The influx of a few hundred thousand people should not be enough to skew a great party to the left, and perhaps to ruin. In the mid-20th century age of mass participation — when Labour claimed 1m members in a less populous Britain — the centre might have held against the new arrivals. In 2015, when there were just 200,000 members, the centre folded like a deck chair.

In all three cases — Labour’s mess, lacklustre office-holders, impoverished rhetoric — it is short-sighted to blame the proximate culprits.

In my role as a commentator, I encounter just two attitudes to politics: indifference and obsession. A civic culture needs more hobbyists, engaged enough to scrutinise the news and join a party, but removed enough to bring a perspective born of civilian life.

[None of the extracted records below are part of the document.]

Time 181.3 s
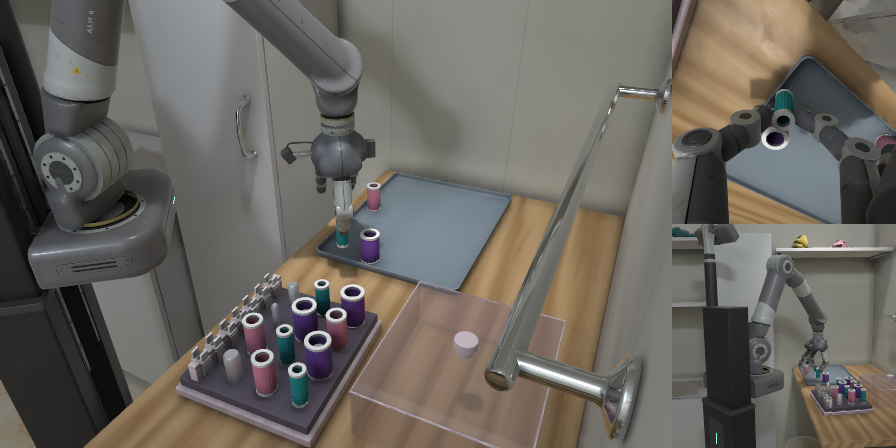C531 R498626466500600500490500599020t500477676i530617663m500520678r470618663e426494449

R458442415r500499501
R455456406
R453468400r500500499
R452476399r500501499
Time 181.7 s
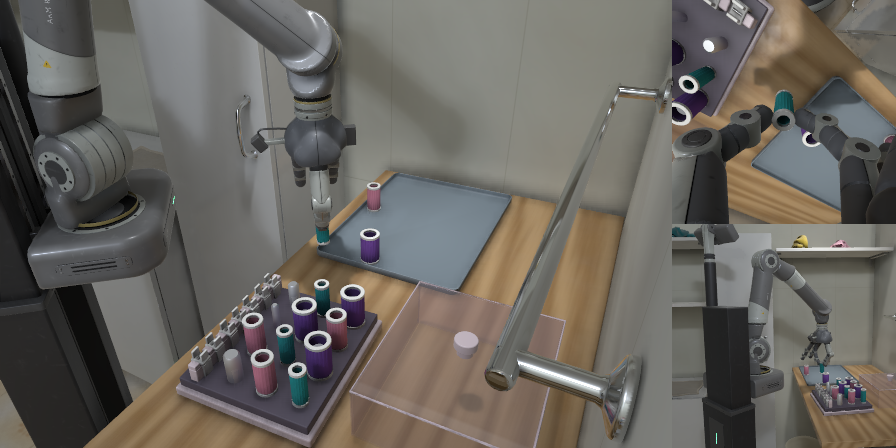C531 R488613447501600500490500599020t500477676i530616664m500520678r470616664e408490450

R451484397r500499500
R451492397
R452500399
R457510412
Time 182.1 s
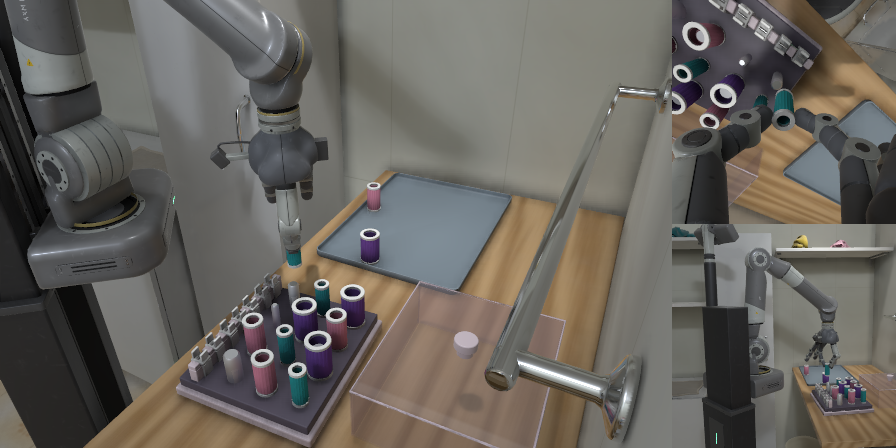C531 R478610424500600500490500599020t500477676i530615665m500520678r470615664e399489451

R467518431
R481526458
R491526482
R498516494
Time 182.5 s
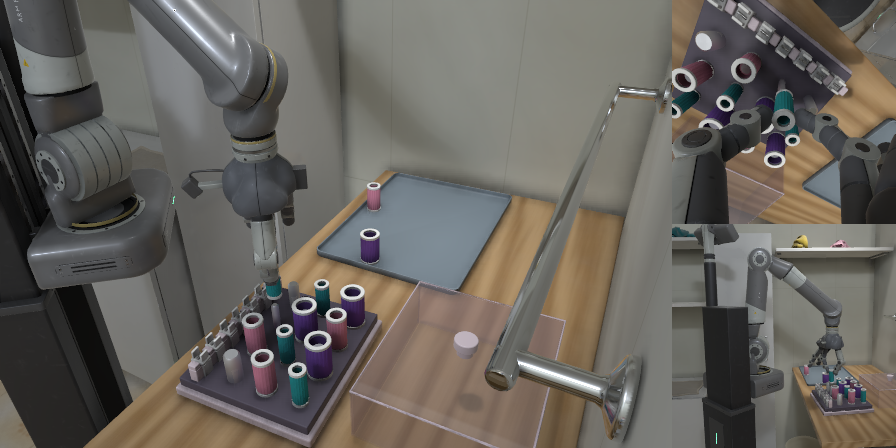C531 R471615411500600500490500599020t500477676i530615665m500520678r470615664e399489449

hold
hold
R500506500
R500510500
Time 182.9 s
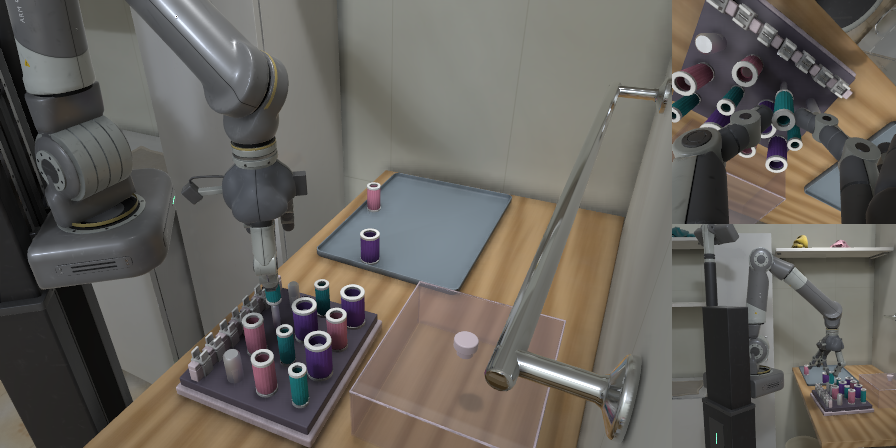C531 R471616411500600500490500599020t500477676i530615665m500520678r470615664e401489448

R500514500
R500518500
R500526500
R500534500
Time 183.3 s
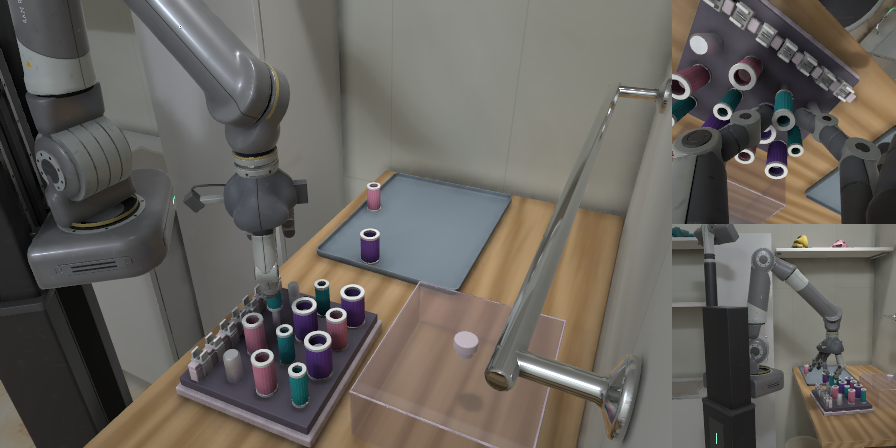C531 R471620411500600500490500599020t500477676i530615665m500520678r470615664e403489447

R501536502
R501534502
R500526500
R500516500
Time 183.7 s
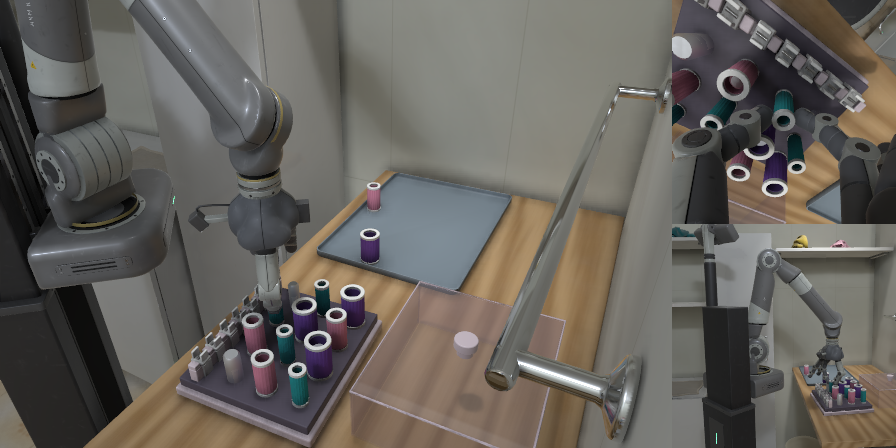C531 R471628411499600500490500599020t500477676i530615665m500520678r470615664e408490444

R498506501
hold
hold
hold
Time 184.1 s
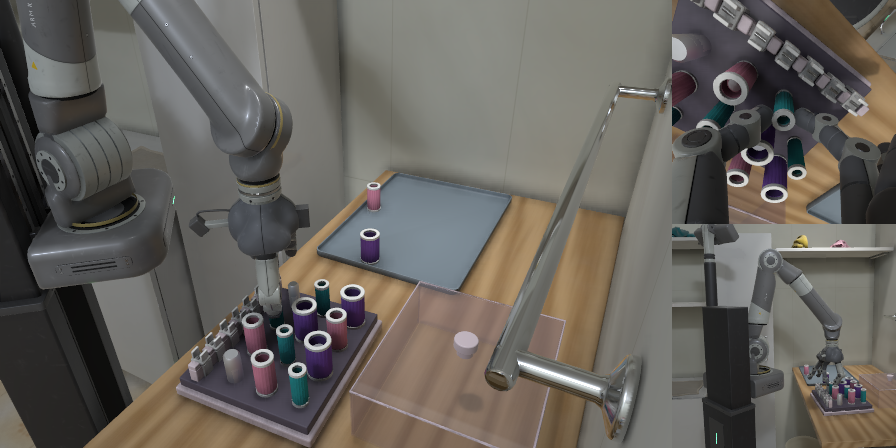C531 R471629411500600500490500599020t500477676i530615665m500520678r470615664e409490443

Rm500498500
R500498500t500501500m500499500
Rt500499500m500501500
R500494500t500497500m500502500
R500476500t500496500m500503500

People must get involved to salvage the product. The reluctance is understandable. Politics is full of people who discovered it in their youth and called off the search for other interests. On the right, there is something of the humid handshake and the sweaty upper lip about it. On the left, there is teenage shrillness and a taste for activism as an end in itself. If most citizens want no part of this world — this eternal students union — that is natural. But do not then feign surprise when this sect of obsessives has a material effect on your lives. You left them to it.

Our nearest equivalent for originality (   sometimes stretching to perversity ) is Newton Emerson. While of course he has plenty to say about politicians on all sides,  his latest is in the Irish News is about  Michelle O’Neill who is  the political leader Gerry Adams  thinks  we deserve. I  must say, she doesn’t  seem like a  new broom, more a robotic straw woman.

The fault  lies with the media for kludging O’Neill into a trite peace process narrative of the progressive new leader, apparently based on little more than observing her youth, gender and failure to turn up for work in a balaclava.

A better analysis of her promotion is needed and deserved.

The key question arising over O’Neill’s leadership is not whether she is proud of the IRA (she has said that she is) but whether her party will ever return to Stormont.

O’Neill was openly and single-handedly appointed by Gerry Adams to be ‘northern leader’ in this period of Stormont limbo, so her qualities as a politician send a message on that question.

There may be some squeamishness in the media over acknowledging those qualities, for fear of seeming biased, prejudiced or rude. However, the blunt facts of the matter are that O’Neill has never been considered among the top tier of her party’s talent, that she is a dogmatic hardliner on the “freedom struggle” and that there is precious little evidence of her ever leading anyone.

On the contrary, Adams frequently speaks for her at press conferences, patronisingly asks if she has anything to add and even refers to her as “missus”. His behaviour towards her can seem like a disrespect agenda. It is certainly in sharp contrast to how he treats Mary Lou McDonald, the Sinn Féin deputy president and O’Neill’s approximate counterpart in the Dail.

Could that be precisely the point?

Perhaps indicating less respect for Stormont is the signal O’Neill has been chosen to send – and hardliners are the target audience.